Weil es regnet, stelle ich den Wagen in die Scheune. Ohne sich umzusehen, nimmt er seinen Rucksack aus dem Auto.
»Kleider?« frage ich.
»Ja«, sagt Henk.
»Ich habe Stiefel und Overalls für dich.«
Er bleibt neben dem Wagen stehen, den Rucksack auf einer Schulter.
Außer mir selbst habe ich nie jemandem Arbeit zugeteilt. Vater teilte mir Arbeit zu. Wie macht man das? Erst mal ins Haus. Wenn ich losgehe, kommt er mir bestimmt nach. Hier in der Scheune sehe ich auch wieder alles mit seinen Augen. Säcke mit Kraft- und Beifutter, das Heu und Stroh in der dämmrigen Höhe des Heubodens, die Weideegge, die aufgehängten Arbeitsgeräte – Schaufeln und Spaten, eine Mistgabel, Heugabeln, Stoßhacken –, der Dieseltank auf seinen kurzen Beinen, die Werkbank mit ihrem Durcheinander (Schraubenzieher, Meißel und Hämmer liegen auf der Arbeitsplatte, während die Holzplatte mit den Nägeln zum Aufhängen und den Bleistiftumrissen leer ist), das silbergraue Giftschränkchen. Neben der Werkbank hängt Vaters Fahrrad an der Wand. Die Reifen sind leer, das hintere Schutzblech ist lose, die Kette rostig. Die Spinnweben sind alt und grau. Durch die Führungsnut des kleinen Schiebefensters über dem Rad sickert Regenwasser herein.

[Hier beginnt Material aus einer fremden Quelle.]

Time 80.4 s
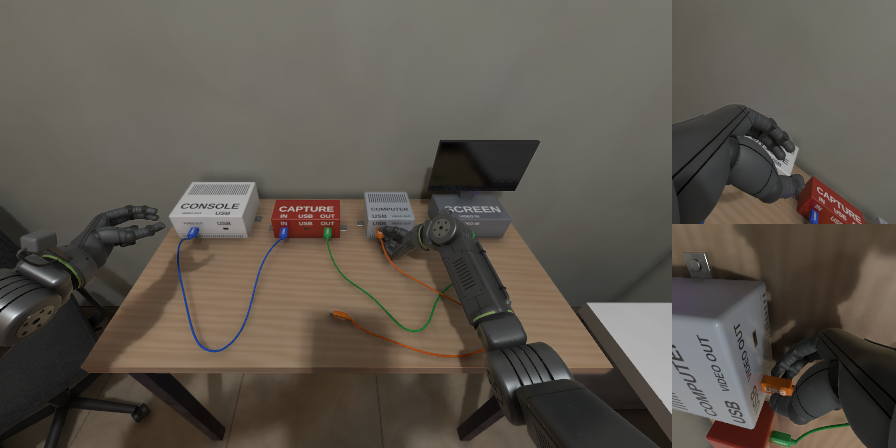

»Hast du einen Führerschein?« frage ich.
»Nein«, antwortet Henk.
Das Fahrrad. Das wird seine erste Arbeit.Die Birne in der Deckenlampe muß mindestens fünfundsiebzig Watt haben. Henks Rucksack liegt unter dem Kippfenster auf dem dunkelblauen Teppichboden. Der Regen prasselt auf die Scheibe. Henk selbst sitzt auf dem Bett. Wenn es hier etwas zu sehen gäbe, hätte er sich wohl kurz umgeschaut, vermute ich. Erst jetzt fällt mir auf, daß der Bettbezug ziemlich kindlich wirkt, er ist mit Tieren bedruckt. Mit afrikanischen Tieren: Ich sehe Löwen, Nashörner, Giraffen und ein Tier, das ich nicht erkenne. Die Wände um uns herum sind blendend weiß, die Marmorplatte auf dem petroleumblauen Nachttisch ist leer. Ich möchte etwas sagen, weiß aber nicht, was. Vielleicht möchte Henk auch etwas sagen. Es ist kalt im neuen Zimmerchen. Warum muß ausgerechnet heute so ein Sauwetter sein? Über dem linken Ohr hat er eine Narbe, einen schmalen daumenlangen Streifen haarlose Haut.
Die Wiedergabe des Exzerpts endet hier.